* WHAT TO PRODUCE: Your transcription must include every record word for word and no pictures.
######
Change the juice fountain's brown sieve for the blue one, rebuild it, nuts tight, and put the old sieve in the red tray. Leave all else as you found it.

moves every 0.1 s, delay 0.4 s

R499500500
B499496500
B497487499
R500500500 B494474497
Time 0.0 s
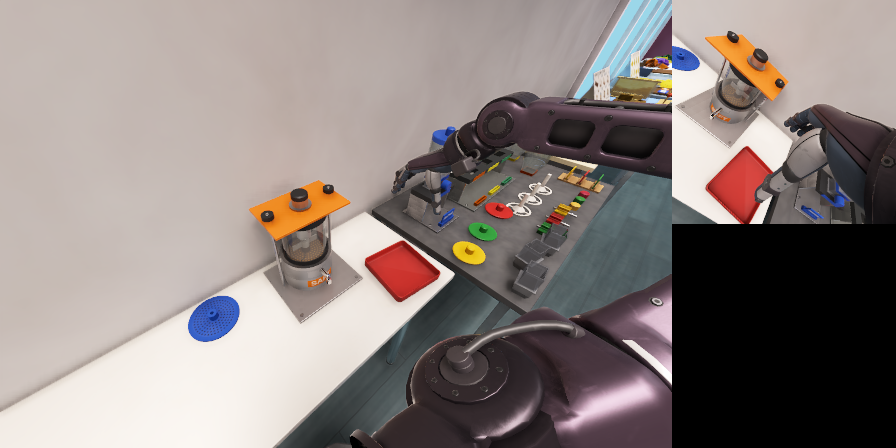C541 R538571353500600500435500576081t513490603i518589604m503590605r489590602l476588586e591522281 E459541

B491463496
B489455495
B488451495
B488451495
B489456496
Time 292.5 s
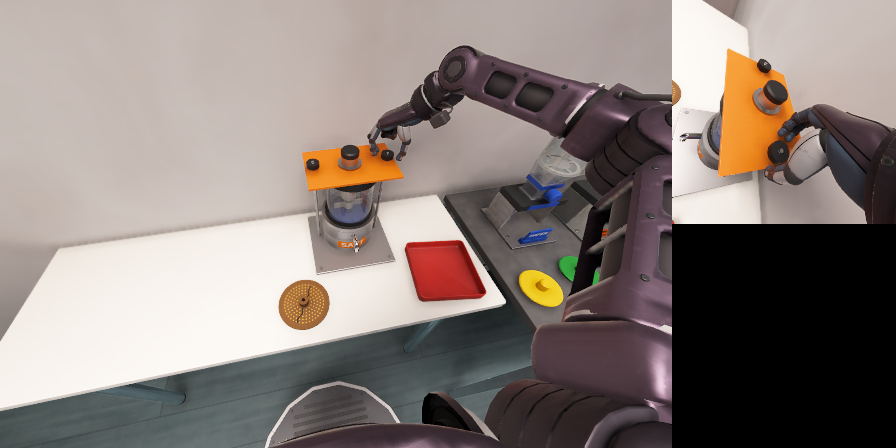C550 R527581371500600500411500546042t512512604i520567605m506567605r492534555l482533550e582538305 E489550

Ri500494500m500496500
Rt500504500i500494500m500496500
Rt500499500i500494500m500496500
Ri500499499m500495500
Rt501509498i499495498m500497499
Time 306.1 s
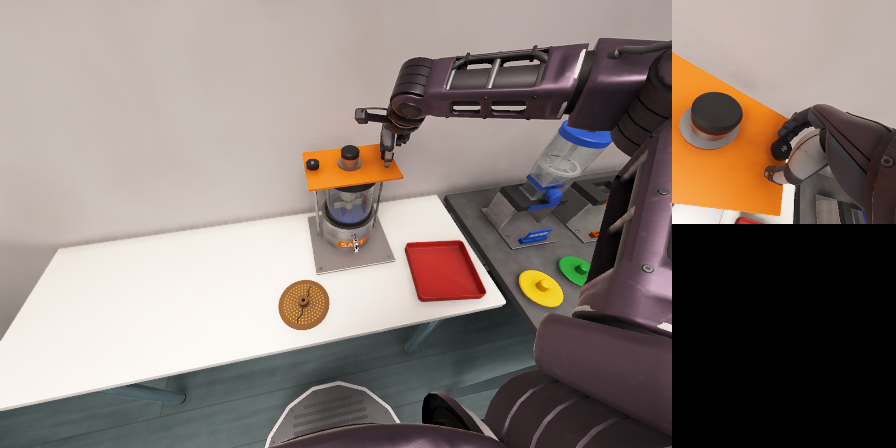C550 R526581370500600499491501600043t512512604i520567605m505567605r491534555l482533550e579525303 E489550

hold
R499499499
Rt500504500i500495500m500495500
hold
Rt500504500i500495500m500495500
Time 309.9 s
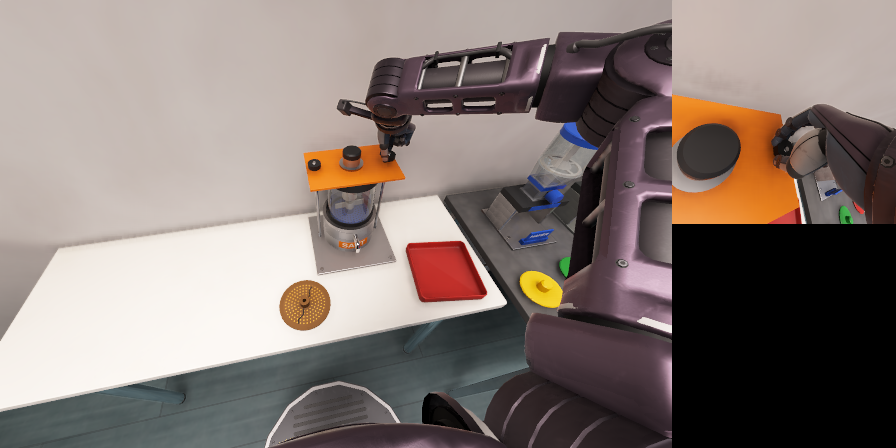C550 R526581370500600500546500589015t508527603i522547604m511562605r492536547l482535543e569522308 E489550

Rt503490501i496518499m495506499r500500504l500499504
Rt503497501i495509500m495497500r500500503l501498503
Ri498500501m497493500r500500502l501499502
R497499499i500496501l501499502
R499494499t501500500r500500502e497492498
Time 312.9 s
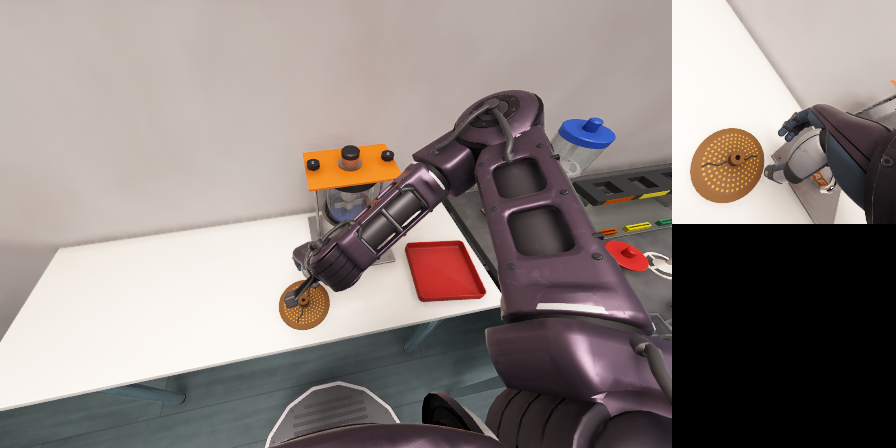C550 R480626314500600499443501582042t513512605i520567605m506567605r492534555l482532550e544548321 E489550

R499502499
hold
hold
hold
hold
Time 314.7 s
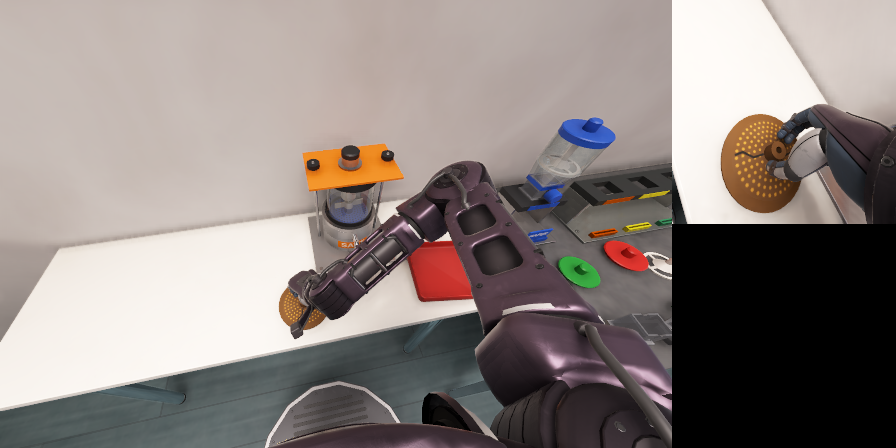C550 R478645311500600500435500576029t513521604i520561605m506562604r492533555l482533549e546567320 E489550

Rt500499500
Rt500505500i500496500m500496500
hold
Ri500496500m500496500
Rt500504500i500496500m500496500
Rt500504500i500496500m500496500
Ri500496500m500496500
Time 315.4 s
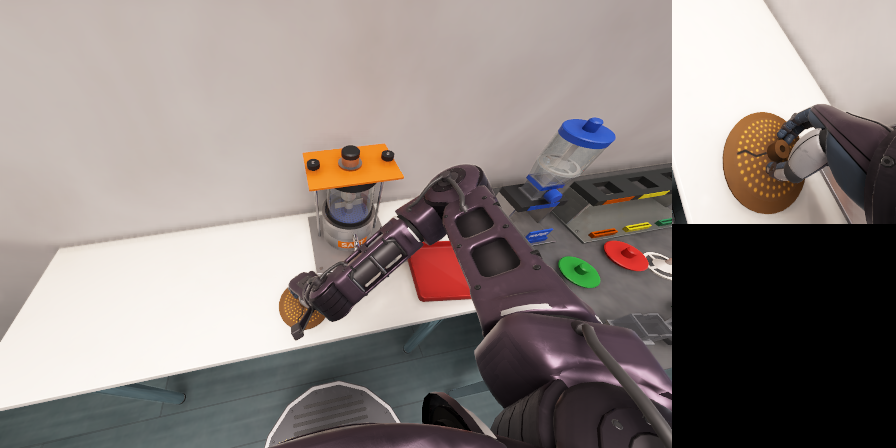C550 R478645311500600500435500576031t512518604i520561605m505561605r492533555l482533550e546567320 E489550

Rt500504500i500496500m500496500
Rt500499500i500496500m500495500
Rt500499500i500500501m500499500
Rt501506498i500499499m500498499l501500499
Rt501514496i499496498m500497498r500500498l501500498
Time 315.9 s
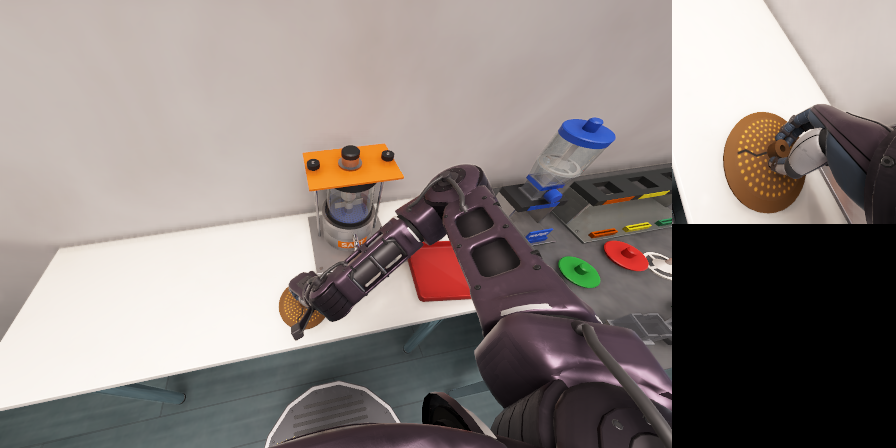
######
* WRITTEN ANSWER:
Change the juice fountain's brown sieve for the blue one, rebuild it, nuts tight, and put the old sieve in the red tray. Leave all else as you found it.

moves every 0.1 s, delay 0.4 s

R499500500
B499496500
B497487499
R500500500 B494474497
Time 0.0 s
C541 R538571353500600500435500576081t513490603i518589604m503590605r489590602l476588586e591522281 E459541

B491463496
B489455495
B488451495
B488451495
B489456496
Time 292.5 s
C550 R527581371500600500411500546042t512512604i520567605m506567605r492534555l482533550e582538305 E489550

Ri500494500m500496500
Rt500504500i500494500m500496500
Rt500499500i500494500m500496500
Ri500499499m500495500
Rt501509498i499495498m500497499
Time 306.1 s
C550 R526581370500600499491501600043t512512604i520567605m505567605r491534555l482533550e579525303 E489550

hold
R499499499
Rt500504500i500495500m500495500
hold
Rt500504500i500495500m500495500
Time 309.9 s
C550 R526581370500600500546500589015t508527603i522547604m511562605r492536547l482535543e569522308 E489550

Rt503490501i496518499m495506499r500500504l500499504
Rt503497501i495509500m495497500r500500503l501498503
Ri498500501m497493500r500500502l501499502
R497499499i500496501l501499502
R499494499t501500500r500500502e497492498
Time 312.9 s
C550 R480626314500600499443501582042t513512605i520567605m506567605r492534555l482532550e544548321 E489550

R499502499
hold
hold
hold
hold
Time 314.7 s
C550 R478645311500600500435500576029t513521604i520561605m506562604r492533555l482533549e546567320 E489550

Rt500499500
Rt500505500i500496500m500496500
hold
Ri500496500m500496500
Rt500504500i500496500m500496500
Rt500504500i500496500m500496500
Ri500496500m500496500
Time 315.4 s
C550 R478645311500600500435500576031t512518604i520561605m505561605r492533555l482533550e546567320 E489550

Rt500504500i500496500m500496500
Rt500499500i500496500m500495500
Rt500499500i500500501m500499500
Rt501506498i500499499m500498499l501500499
Rt501514496i499496498m500497498r500500498l501500498
Time 315.9 s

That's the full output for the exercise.